AM ucho [M12] - magnetic accessories

Advantages and disadvantages of neodymium magnets NdFeB.

Besides their magnetic performance, neodymium magnets are valued for these benefits:

• They have unchanged lifting capacity, and over around 10 years their performance decreases symbolically – ~1% (in testing),
• Their ability to resist magnetic interference from external fields is among the best,
• The use of a decorative silver surface provides a eye-catching finish,
• The outer field strength of the magnet shows remarkable magnetic properties,
• Thanks to their exceptional temperature resistance, they can operate (depending on the form) even at temperatures up to 230°C or more,
• Thanks to the flexibility in shaping and the capability to adapt to specific requirements, neodymium magnets can be created in diverse shapes and sizes, which broadens their functional possibilities,
• Important function in modern technologies – they find application in hard drives, electromechanical systems, diagnostic apparatus as well as sophisticated instruments,
• Compactness – despite their small size, they provide high effectiveness, making them ideal for precision applications

Disadvantages of NdFeB magnets:

• They can break when subjected to a powerful impact. If the magnets are exposed to physical collisions, we recommend in a protective enclosure. The steel housing, in the form of a holder, protects the magnet from damage and increases its overall resistance,
• They lose strength at elevated temperatures. Most neodymium magnets experience permanent decline in strength when heated above 80°C (depending on the form and height). However, we offer special variants with high temperature resistance that can operate up to 230°C or higher,
• Due to corrosion risk in humid conditions, it is common to use sealed magnets made of plastic for outdoor use,
• Using a cover – such as a magnetic holder – is advised due to the limitations in manufacturing holes directly in the magnet,
• Potential hazard linked to microscopic shards may arise, when consumed by mistake, which is significant in the context of child safety. It should also be noted that miniature parts from these magnets might complicate medical imaging if inside the body,
• Due to a complex production process, their cost is above average,

Maximum holding power of the magnet – what it depends on?

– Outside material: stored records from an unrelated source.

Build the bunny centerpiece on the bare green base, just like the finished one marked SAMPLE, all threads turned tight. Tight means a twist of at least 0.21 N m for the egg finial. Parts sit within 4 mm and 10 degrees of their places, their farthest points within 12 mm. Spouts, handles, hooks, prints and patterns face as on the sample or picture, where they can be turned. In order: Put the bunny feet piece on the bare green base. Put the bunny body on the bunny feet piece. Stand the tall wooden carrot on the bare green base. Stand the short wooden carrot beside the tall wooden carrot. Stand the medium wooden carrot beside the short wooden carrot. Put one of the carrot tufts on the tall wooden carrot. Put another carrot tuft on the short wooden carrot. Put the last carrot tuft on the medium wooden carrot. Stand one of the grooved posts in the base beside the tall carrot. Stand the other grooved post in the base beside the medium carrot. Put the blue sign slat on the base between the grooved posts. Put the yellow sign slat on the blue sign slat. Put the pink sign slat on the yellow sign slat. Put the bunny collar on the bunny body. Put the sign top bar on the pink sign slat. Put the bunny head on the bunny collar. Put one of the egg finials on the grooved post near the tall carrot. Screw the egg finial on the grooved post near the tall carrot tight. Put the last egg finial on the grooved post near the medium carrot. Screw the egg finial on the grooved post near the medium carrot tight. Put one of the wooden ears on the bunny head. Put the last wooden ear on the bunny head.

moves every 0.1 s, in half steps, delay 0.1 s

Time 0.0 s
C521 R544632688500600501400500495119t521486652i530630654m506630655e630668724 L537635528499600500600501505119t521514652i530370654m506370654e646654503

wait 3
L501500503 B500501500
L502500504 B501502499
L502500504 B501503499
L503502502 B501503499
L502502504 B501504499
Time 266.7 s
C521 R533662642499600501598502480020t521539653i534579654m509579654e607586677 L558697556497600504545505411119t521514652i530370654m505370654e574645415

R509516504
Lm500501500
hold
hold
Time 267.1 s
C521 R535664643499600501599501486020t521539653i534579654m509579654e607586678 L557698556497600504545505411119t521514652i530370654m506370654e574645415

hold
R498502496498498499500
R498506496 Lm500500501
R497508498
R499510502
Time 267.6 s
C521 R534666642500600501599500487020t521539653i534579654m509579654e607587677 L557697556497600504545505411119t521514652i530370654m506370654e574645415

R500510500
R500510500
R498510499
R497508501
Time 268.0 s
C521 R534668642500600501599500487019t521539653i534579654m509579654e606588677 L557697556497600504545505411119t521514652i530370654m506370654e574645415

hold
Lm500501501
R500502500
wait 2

The given strength of the magnet represents the optimal strength, measured in ideal conditions, namely:

• with the use of low-carbon steel plate serving as a magnetic yoke
• with a thickness of minimum 10 mm
• with a polished side
• with zero air gap
• with vertical force applied
• under standard ambient temperature

Impact of factors on magnetic holding capacity in practice

Practical lifting force is determined by factors, listed from the most critical to the less significant:

• Air gap between the magnet and the plate, because even a very small distance (e.g. 0.5 mm) causes a drop in lifting force of up to 50%.
• Direction of applied force, because the maximum lifting capacity is achieved under perpendicular application. The force required to slide the magnet along the plate is usually several times lower.
• Thickness of the plate, as a plate that is too thin causes part of the magnetic flux not to be used and to remain wasted in the air.
• Material of the plate, because higher carbon content lowers holding force, while higher iron content increases it. The best choice is steel with high magnetic permeability and high saturation induction.
• Surface of the plate, because the more smooth and polished it is, the better the contact and consequently the greater the magnetic saturation.
• Operating temperature, since all permanent magnets have a negative temperature coefficient. This means that at high temperatures they are weaker, while at sub-zero temperatures they become slightly stronger.

* Lifting capacity testing was conducted on a smooth plate of suitable thickness, under perpendicular forces, however under shearing force the lifting capacity is smaller. In addition, even a minimal clearance {between} the magnet’s surface and the plate lowers the load capacity.